Evolvable Artificial Intelligence for Predictive Maintenance
Reference number | |
Coordinator | Karlstads universitet - Karlstads universitet Inst f matematik & datavetenskap |
Funding from Vinnova | SEK 3 767 784 |
Project duration | September 2024 - February 2028 |
Status | Ongoing |
Venture | Advanced digitalization - Enabling technologies |
Call | AI for advanced digitalization 2024 |
Purpose and goal
The most accurate AI-based predictive maintenance techniques require training data abound past equipment failures or a saved history of equipment´s health trends. This type of data is rarely available in sufficient quantities because equipment should not fail. In this project, we are going to design an evolvable AI framework for predictive maintenance. The framework should enable models to be improved systematically highly degree automated by using data from other similar equipment, data from anomalies investigated by domain experts and synthetic data.

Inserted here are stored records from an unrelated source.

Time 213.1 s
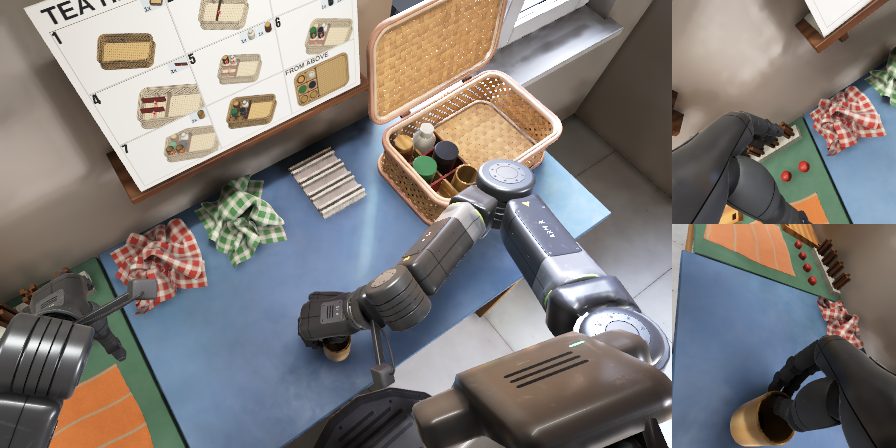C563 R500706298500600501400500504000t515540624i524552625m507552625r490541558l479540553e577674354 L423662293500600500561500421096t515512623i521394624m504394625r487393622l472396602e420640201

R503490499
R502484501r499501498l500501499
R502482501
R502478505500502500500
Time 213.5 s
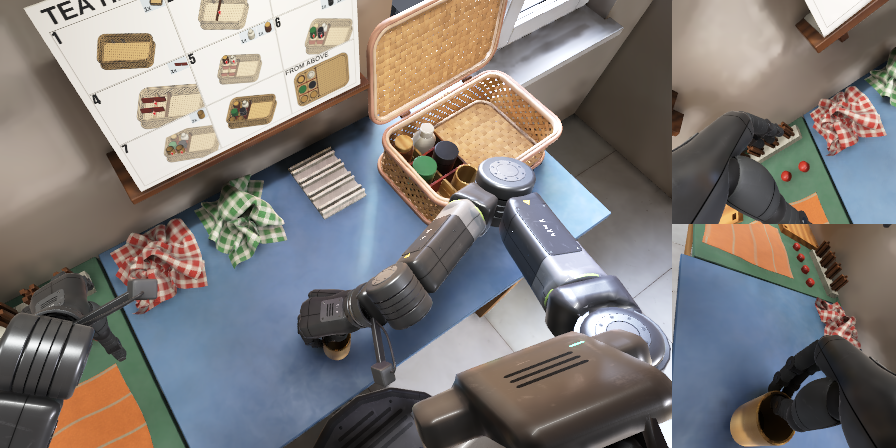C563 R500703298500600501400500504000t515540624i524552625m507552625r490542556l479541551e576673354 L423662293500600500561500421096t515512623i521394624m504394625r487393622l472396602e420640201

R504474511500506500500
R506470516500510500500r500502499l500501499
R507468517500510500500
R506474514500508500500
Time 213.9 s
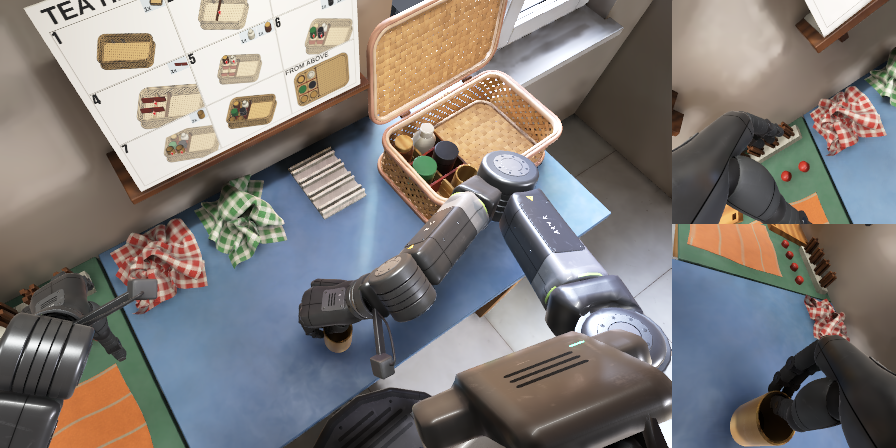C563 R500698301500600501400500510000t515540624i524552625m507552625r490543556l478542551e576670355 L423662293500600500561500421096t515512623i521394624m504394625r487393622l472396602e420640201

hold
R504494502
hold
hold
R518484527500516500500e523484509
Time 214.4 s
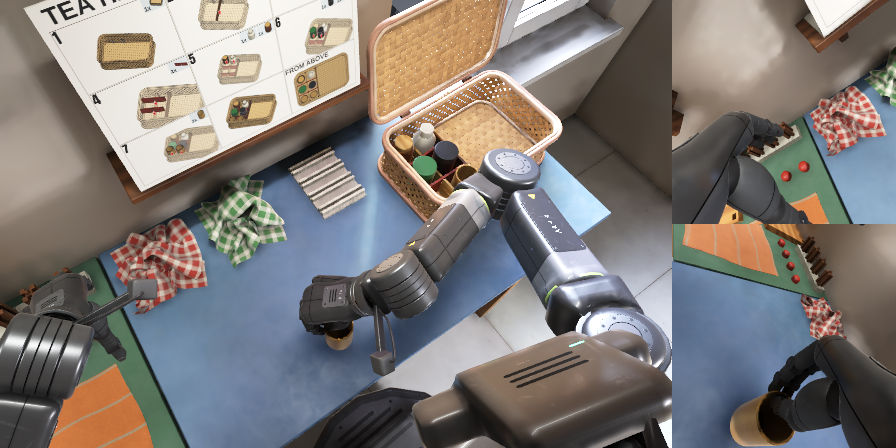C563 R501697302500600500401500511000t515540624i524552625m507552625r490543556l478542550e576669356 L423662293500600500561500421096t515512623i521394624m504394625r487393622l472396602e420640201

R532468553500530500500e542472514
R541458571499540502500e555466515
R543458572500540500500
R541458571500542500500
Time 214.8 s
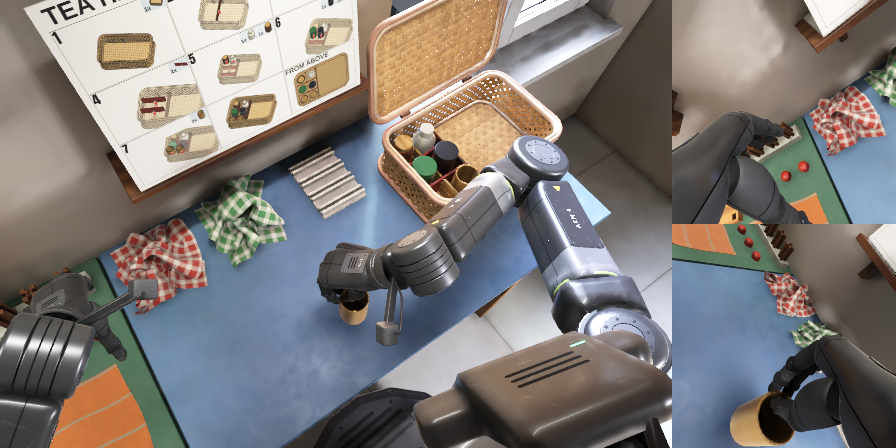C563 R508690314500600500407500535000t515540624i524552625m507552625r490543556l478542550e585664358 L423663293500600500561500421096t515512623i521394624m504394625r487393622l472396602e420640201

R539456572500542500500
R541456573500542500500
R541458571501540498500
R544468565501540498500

Expected effects and result
The project is expected to provide an innovative method for the common situation of having only insufficient training data for the introduction of predictive maintenance techniques. The method then enables these techniques to evolve and improve consistently. As the intention is to implement the concepts based on existing open-source MLOps platforms and to make prototypes available to other Swedish companies, the project is expected to benefit the Swedish manufacturing industry as a whole.
Planned approach and implementation
The framework will be developed in an iterative process and will be based on an integration of techniques combining state-of-the-art predictive maintenance techniques, probabilistic modelling, transfer learning and synthetic data. A prototype of the framework will be implemented and evaluated for a use case from the forest and paper industry.